B. Esta decisão revela uma valoração correcta da matéria de facto dada como provada e sua subsunção nas normas aplicáveis, não violando qualquer disposição legal, pelo que deverá ser mantida na totalidade.
C. Entendeu o Tribunal a quo que, embora tenha a Administração Fiscal demonstrado a existência de irregularidades, a sua simples existência não justifica o recurso aos métodos indirectos. Tal, aliás, só poderá ocorrer – considerando o carácter excepcional da avaliação indirecta – quando as referidas irregularidades tornem inviável o apuramento da matéria tributável, o que não ocorre no caso em apreço.
D. Por outro lado, não aceitou que o facto de a contabilidade não permitir a conciliação entre os movimentos nas contas bancárias em Espanha e cada uma das facturas emitidas e vendas a dinheiro praticadas, signifique, necessariamente, que essa conciliação seja, em si mesma, inviável.
E. Realce-se também que não concordou o Tribunal a quo com a conclusão da Administração Fiscal segundo a qual, não sendo possível estabelecer a correspondência exacta entre as facturas ou vendas a dinheiro e os depósitos, tal significa que esses movimentos não se encontram, de todo, reflectidos na contabilidade.
F. Por fim, a mesma sentença sublinha que, se efectivamente se tratasse de uma omissão de declaração das vendas efectuadas aos clientes espanhóis e, estando apurado o montante dessas vendas pela Administração Fiscal, bastaria proceder a correcções meramente aritméticas, sem que fosse necessário o recurso aos métodos indirectos.

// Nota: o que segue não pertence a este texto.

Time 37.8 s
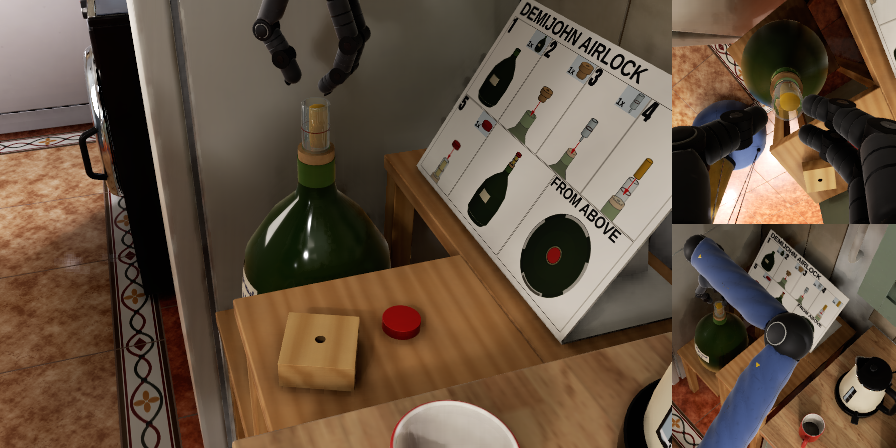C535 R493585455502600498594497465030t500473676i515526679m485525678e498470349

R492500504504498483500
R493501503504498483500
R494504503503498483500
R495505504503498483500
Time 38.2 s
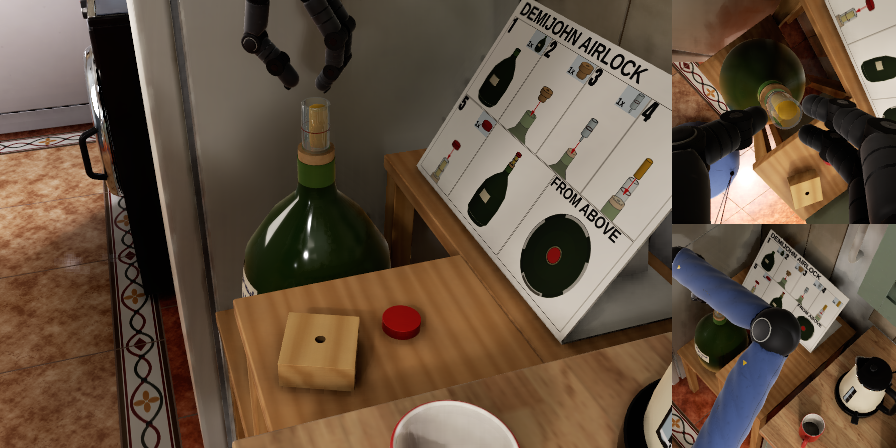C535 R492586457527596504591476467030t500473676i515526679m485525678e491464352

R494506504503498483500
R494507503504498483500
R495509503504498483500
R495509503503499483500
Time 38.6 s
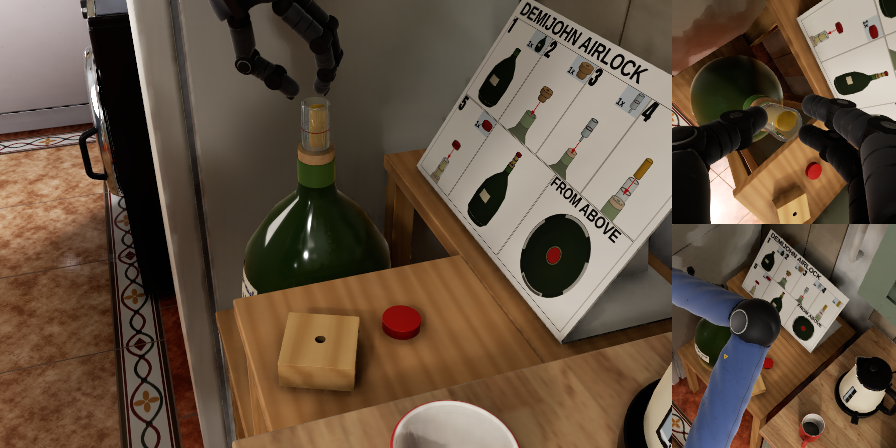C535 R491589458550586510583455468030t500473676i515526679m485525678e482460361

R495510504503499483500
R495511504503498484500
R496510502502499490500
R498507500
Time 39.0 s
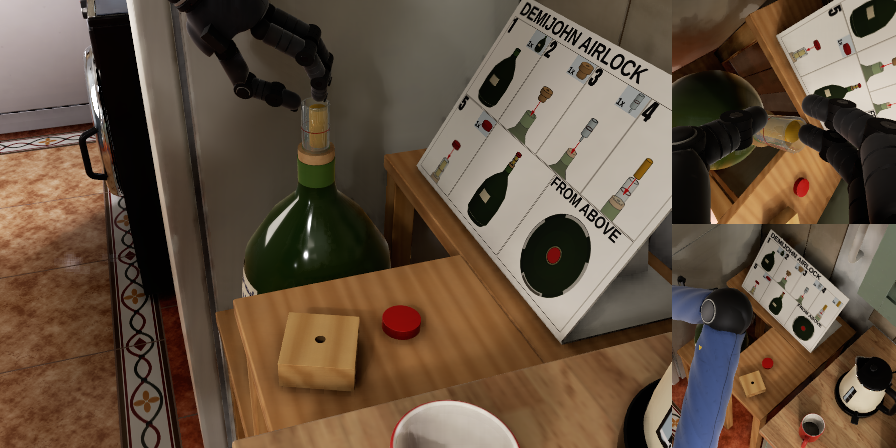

G. As alegações apresentadas pelo Fazenda Pública enfermam de erro de direito e de facto, como iremos demonstrar e, se bem as compreendemos, reflectem o entendimento de que estão verificados os pressupostos de aplicação dos métodos indirectos.
H. Nelas se considera, em suma, que a falta de conciliação de cada um dos movimentos efectuados a crédito nas contas existentes em Espanha, com cada uma das facturas emitidas para clientes espanhóis, bem como das vendas a dinheiro, configura uma impossibilidade onerosa e morosa, cuja remoção não cabe à Administração Fiscal, mas antes ao contribuinte e constitui um vício formal e material da contabilidade, que se vê assim, sem a necessária credibilidade e valor informativo.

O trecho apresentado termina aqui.